Early menopause = greater risk for osteoporosis

Swedish research now confirms what other research has suggested…menopause occurring before the age of 47 is linked to an increased risk of osteoporosis and fracture as women age.

Specifically, at age 77 56% of women who experienced an early menopause (average age of 42) had osteoporosis, while only 30% of those who went into menopause at age 47 or later had the diagnosis. Also, fracture incidence was higher among those entering menopause before age 47.

But before you throw your hands into the air in frustration, I encourage you to remember that the very first truth of The Better Bones Revolution Manifesto is “there is an intricate, interwoven fabric of life in the universe.” This means that while we as humans generally do our best to mess with natural things, there’s a vast intelligence and order to nature with a harmony in the way things develop and function. When we listen to this intelligence, we can harness the power of nature to heal!

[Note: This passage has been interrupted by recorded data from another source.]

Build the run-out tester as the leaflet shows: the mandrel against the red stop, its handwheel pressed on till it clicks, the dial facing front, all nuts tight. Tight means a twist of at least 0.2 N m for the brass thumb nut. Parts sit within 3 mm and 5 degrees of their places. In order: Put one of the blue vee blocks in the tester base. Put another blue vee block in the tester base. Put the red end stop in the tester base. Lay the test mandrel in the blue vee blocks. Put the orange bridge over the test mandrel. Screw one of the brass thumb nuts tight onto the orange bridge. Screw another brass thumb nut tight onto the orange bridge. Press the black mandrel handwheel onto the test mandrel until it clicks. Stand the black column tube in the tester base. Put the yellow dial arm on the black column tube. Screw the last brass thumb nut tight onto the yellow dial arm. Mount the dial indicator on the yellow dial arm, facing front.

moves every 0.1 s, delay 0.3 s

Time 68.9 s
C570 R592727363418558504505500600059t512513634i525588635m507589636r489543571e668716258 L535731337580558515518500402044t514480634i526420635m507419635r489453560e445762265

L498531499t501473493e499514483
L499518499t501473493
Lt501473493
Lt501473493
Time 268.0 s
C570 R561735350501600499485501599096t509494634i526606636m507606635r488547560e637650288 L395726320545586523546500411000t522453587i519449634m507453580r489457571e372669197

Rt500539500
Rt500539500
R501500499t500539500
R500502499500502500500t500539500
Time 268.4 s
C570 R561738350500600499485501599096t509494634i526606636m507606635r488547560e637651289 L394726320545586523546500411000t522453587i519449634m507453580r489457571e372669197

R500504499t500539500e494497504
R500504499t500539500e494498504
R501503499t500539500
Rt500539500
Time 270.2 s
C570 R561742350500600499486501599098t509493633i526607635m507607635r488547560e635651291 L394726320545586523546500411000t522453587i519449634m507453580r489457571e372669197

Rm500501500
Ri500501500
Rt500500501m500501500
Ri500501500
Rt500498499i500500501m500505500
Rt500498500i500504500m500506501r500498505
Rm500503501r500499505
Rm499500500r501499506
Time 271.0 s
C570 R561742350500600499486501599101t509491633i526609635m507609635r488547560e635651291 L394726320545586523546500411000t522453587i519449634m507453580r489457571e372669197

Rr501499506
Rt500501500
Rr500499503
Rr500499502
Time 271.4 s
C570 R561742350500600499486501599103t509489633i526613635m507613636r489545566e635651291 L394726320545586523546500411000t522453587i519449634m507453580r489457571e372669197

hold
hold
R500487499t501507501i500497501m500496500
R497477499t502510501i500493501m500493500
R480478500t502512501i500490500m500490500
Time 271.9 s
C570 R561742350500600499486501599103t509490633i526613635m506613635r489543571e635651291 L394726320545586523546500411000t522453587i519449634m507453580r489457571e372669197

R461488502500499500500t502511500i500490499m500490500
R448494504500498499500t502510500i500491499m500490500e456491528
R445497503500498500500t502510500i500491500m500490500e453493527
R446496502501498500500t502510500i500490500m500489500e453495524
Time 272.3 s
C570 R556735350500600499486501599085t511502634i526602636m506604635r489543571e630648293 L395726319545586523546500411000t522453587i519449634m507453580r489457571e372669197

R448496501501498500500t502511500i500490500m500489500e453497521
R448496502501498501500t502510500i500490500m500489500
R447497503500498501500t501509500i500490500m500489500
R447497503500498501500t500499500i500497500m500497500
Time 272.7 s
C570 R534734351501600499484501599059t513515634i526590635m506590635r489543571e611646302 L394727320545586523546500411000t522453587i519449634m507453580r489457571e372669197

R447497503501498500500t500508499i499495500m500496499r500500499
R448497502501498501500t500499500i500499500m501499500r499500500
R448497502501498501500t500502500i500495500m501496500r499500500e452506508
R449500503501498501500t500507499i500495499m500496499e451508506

In the case of this study, we see that our bodies do indeed provide powerful clues about what is going on inside us. Rather than feeling a bit hopeless, women can use early menopause as a stepped-up call to action to take the healing steps outlined in The Better Bones Revolution checklist:

• Develop an alkaline diet

• Supplement with all 20 key bone nutrients

• Exercise ½ to 1 hour each day

• Make a commitment to seek happiness and reduce worry

While the age at which we experience menopause may have complicated origins due to many factors, there’s plenty that we can do to build and maintain strong, healthy bones at any age. And remember, an increased risk is still not a guarantee that you’ll suffer from osteoporosis or a fracture – especially when there’s the opportunity to take action.

 

Reference:

Svejme, O, HG Ahlborg, JÅ Nilsson, MK Karlsson. 2012. Early menopause and risk of osteoporosis, fracture and mortality: a 34-year prospective observational study in 390 women. BJOG: An International Journal of Obstetrics & Gynecology, DOI: 10.1111/j.1471-0528.2012.03324.x.